The privacy model is an explicit opt-in for people joining the research group. In case dummy profiles play a role, the researcher likely owns these profiles and has full control of the data collected with them.
Open data for a wider access
Tracking Exposed might run an analysis on the dataset as long as the logic to look into the database is:
- it SHOULD be a MapReduce: a transformation that filters and aggregates the analyzed records and produces a summarized version of the original input.
- The generated dataset MUST not contain the watchers’ names
- The generation of the dataset SHOULD NOT use the watchers’ ID as part of the aggregation logic.
How to guarantee protection in Open Data
Our privacy model wants to anonymize, aggregate data in a way which you can’t recognize any contributor. Again, we should investigate phenomena without exposing any individual.
This method has a problem: the three declaration above aren’t enough at producing 100% safe and useful data for the public. Said approach it is a general indication, our procedure to accept a process like:
- A third party proposes a research question and a logic in pseudo-code.
- We implement the functionality and don’t release it to the public, we only produce a small sample of data.
- We help the third party in writing their privacy assessment.
- We’ll notify impacted data subject if an opt-in isn’t mandatory.
At the moment, this is not yet happening. We are only experimenting with producing aggregated queries with privacy-preserving capabilities. When external researchers had access to a selected portion of the dataset, they signed an agreement with us which requires them to:
- Do not release un-redacted records as part of this project;
- Ensure the discloser’s ownership of the data;
- Do not sell or share the dataset with anyone outside the working group;
- Only use it for working on the project, as mentioned above;
- Share the data with third parties only prior the discloser’s consent;
- Remove the data from the recipient’s storage devices after the end of the project.
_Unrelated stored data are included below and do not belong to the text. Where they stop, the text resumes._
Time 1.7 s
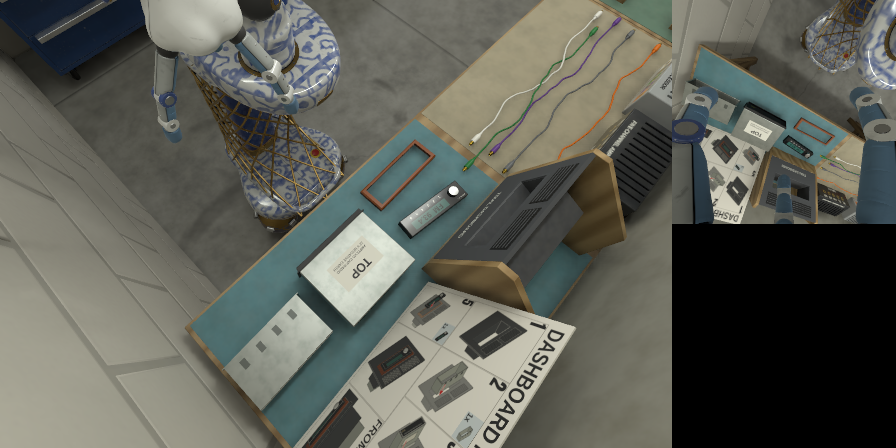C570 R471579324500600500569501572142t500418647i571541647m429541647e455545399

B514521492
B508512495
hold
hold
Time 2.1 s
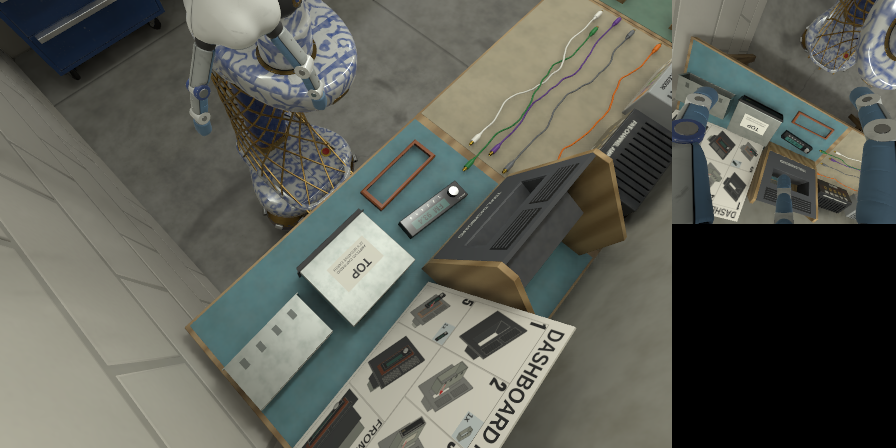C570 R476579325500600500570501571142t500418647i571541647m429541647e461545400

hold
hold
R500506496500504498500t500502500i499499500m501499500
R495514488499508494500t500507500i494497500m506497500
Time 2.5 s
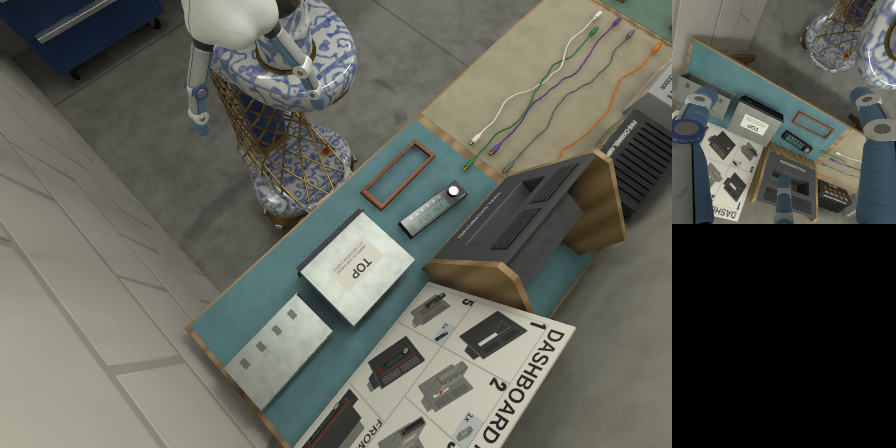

How we (and other researcher) release data
In case a research abides the following methodology:
- Researchers must use profiles under their control.
- The profiles should investigate on activities of clear public interests (political figures, mainstream media)
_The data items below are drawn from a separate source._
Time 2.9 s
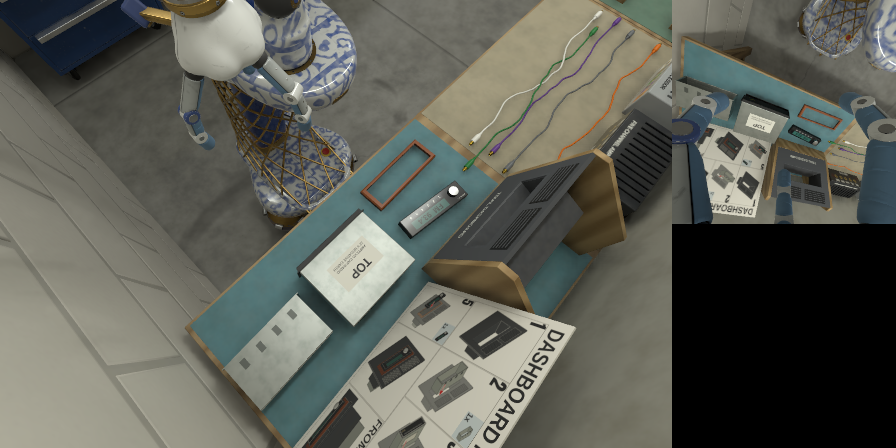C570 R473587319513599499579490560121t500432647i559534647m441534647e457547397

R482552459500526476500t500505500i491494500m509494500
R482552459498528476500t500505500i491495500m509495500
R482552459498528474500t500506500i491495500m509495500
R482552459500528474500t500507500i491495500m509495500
A researchers might decide to publish their collected data as a method to let others replicate and validate the research. Few cases like these are registered so far, such as in the context of Facebook algorithm analysis, as documented in the invisible curation of content, or the report Italian political election and digital propaganda, has data released in a repository.
The collaborative test like poTEST#1, or weTEST#1 fail to comply with point n.1 above, we release the data because the pseudonym released as part of the test is different from the one associated to the profile. It can’t be correlated.
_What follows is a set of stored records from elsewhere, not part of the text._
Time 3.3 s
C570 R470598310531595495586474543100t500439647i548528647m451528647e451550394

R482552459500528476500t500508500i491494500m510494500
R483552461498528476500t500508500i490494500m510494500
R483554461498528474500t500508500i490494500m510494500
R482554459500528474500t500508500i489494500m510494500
The purpose of this dataset is the research on personalization algorithm. The dataset has not personal data, despite the fact that the personalization of YouTube depends on personal data (thus, legally acknowledged as data subject ). de-anonymization attacks such as relinking by searching for known patterns is not considered feasable because:
- attacker should know how patterns appears on youtube personalization algorithm and this is not know.
- Youtube (Alphabet) is likely the only entitiy who might be interested in de-anonymize volunteers, but we estimated they might already have such knowledge if they really want to have it.
- People supporting the experiment would not be exposed to a risk for participating, as it is, at the moment, aimed to a still explorative scientific research.
Last but not least: We express worry on the centralization of power in the hand of Google Chrome, upon Brave and Edge runs. We already suffered a few takedown of our extension(s).